View previous topic :: View next topic |
Author |
Message |
odeSolver Tux's lil' helper
Joined: 11 Jul 2010 Posts: 84 Location: NJ, USA
|
Posted: Fri Jul 26, 2013 6:06 pm Post subject: How do I use a cluster nicely? |
|
|
I have overloaded the math department's cluster and have been asked not to do that anymore. The cluster is running Gentoo Linux and I sign into the system using a character terminal (PuTTy and Cygwin Terminal). Since I don't have a graphical interface (that some other students have), I cannot get to some web page that they use to determine which nodes are being used. The system does not have any cluster queuing software installed (and won't any time soon).

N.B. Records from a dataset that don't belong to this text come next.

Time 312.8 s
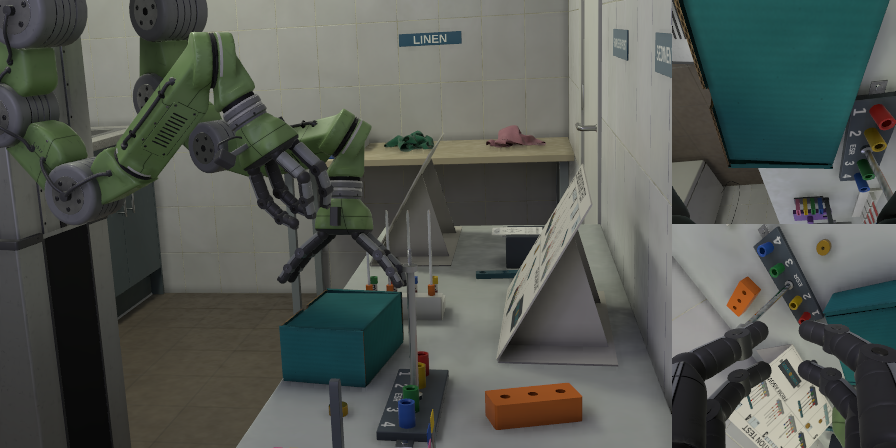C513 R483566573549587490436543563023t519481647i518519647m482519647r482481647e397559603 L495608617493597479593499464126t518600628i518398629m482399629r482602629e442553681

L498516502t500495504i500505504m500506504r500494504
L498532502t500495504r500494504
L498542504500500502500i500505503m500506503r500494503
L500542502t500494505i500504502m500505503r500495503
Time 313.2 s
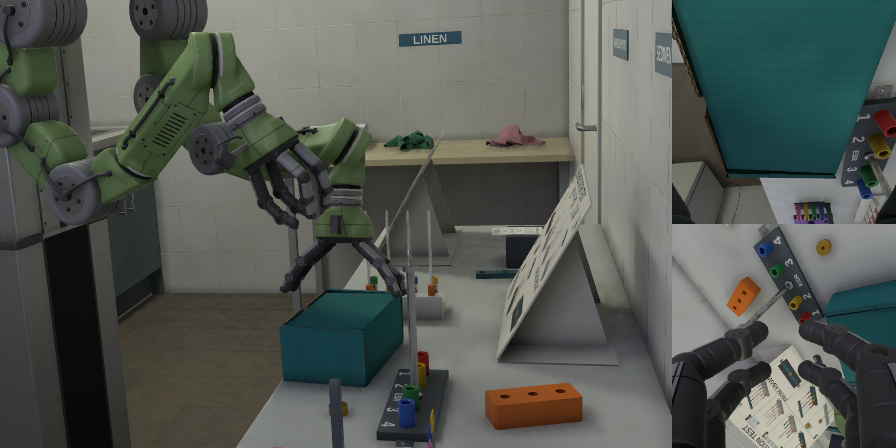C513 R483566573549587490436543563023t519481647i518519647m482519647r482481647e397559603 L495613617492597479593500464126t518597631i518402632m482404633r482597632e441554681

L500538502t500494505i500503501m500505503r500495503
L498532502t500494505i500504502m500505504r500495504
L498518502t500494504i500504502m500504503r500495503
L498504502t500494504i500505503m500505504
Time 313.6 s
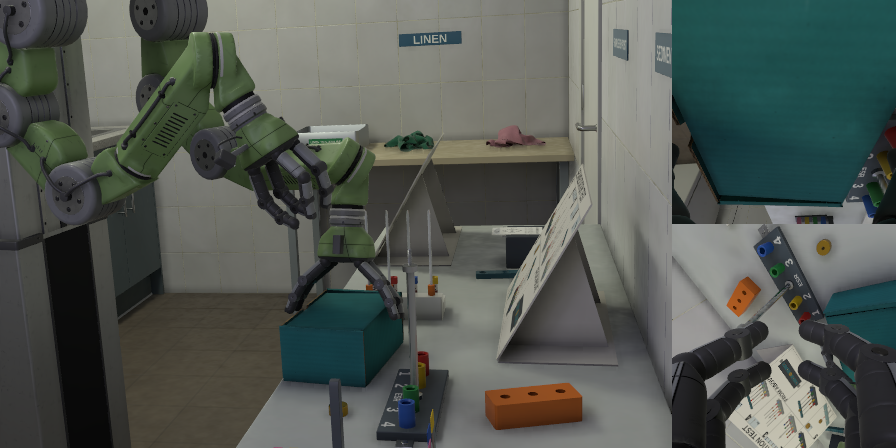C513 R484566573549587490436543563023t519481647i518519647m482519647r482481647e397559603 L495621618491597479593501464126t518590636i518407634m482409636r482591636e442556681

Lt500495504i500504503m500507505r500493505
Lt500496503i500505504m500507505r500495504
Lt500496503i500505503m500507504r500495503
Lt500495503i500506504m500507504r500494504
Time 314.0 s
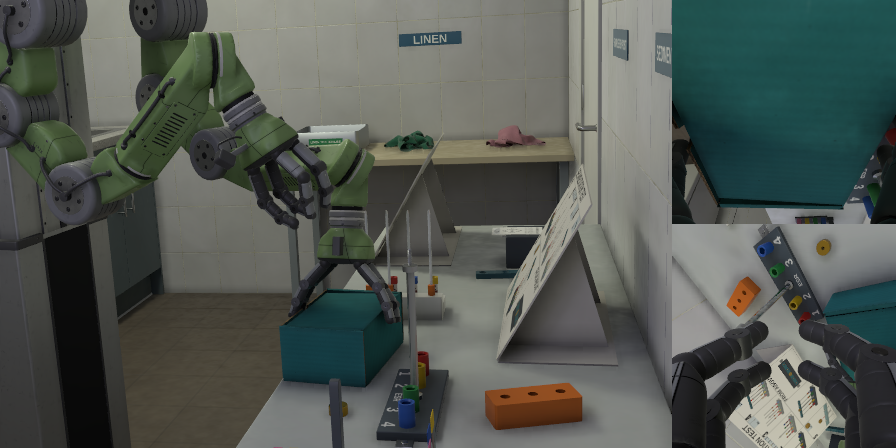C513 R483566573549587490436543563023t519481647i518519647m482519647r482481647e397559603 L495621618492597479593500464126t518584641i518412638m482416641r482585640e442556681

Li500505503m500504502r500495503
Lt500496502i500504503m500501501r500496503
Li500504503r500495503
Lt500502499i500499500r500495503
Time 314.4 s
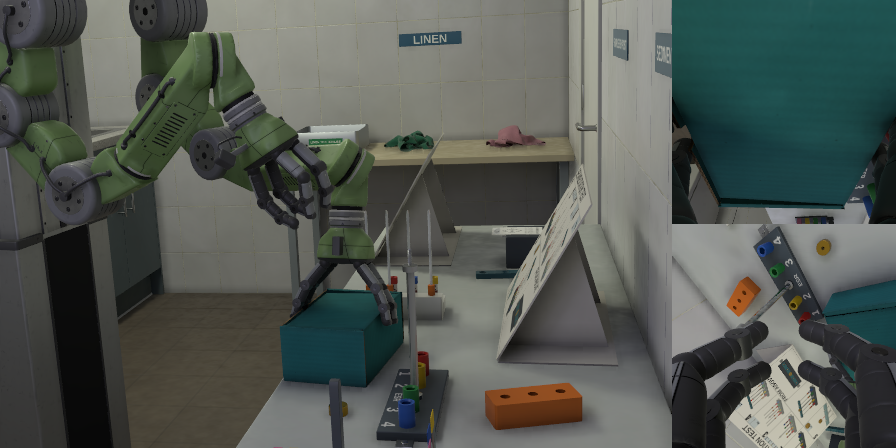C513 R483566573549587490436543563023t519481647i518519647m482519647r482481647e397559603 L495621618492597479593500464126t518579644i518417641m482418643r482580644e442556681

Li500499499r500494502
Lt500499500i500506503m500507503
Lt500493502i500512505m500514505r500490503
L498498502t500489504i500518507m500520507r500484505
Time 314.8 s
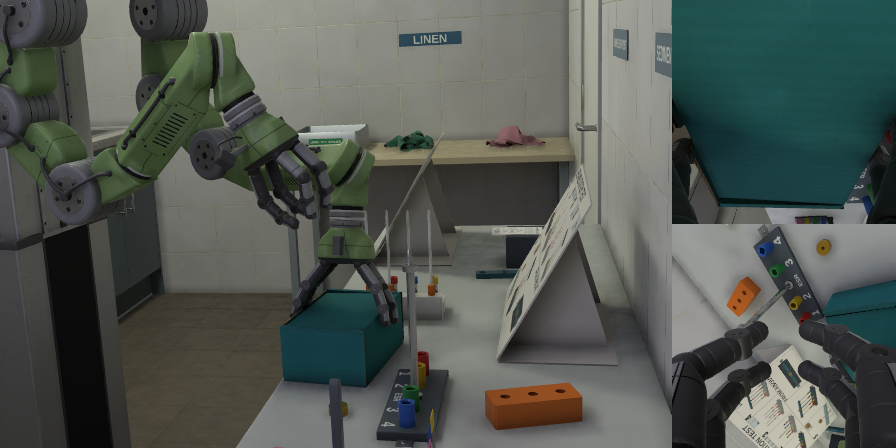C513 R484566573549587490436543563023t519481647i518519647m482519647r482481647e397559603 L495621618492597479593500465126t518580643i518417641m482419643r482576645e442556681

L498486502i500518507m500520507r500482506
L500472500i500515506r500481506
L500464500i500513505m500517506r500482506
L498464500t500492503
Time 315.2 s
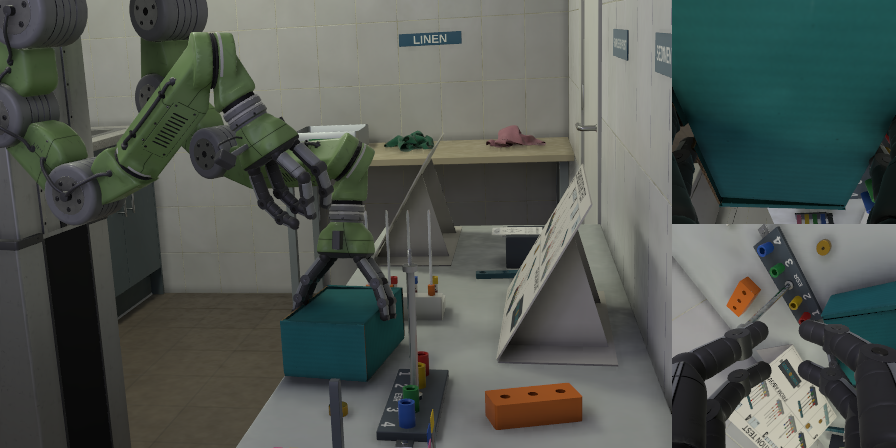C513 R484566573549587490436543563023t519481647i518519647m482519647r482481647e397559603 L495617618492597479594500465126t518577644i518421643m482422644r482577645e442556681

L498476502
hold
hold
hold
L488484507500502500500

I have two questions, which really both involve "How do I use this cluster nicely?". How do I use the nice command and how can I find out which nodes are not being used?
First, I have been told I can use the nice command to make sure my long-running, processor-hogging jobs give way to other users and don't crash them. However, the man nice (and nice --help) does not tell me if the nice command issued to a bash script will be applied to the commands within it, nor does it indicate what will happen if one of those commands starts an MPI program which runs on several other nodes.
In other words, I actually run my processes using an executable bash script called submitJOB which submits many jobs, sort of like this:
Code: | for ((parm1=0; parm1<=4; parm1++))
do
for ((parm2=0; parm2<=30; parm2=parm2+6))
do
echo mpirun -np <num_processors> ... # This line submits a job to run on many processors
mpirun -np <num_processors> ... # This line submits a job to run on many processors
done
done |
I (used to) run my job like this:
Should I now run it as Quote: | nice -n 15 submitJOB | or do I modify the script file so that the command inside the loop reads Quote: | nice -n 15 mpirun ... | (or both)?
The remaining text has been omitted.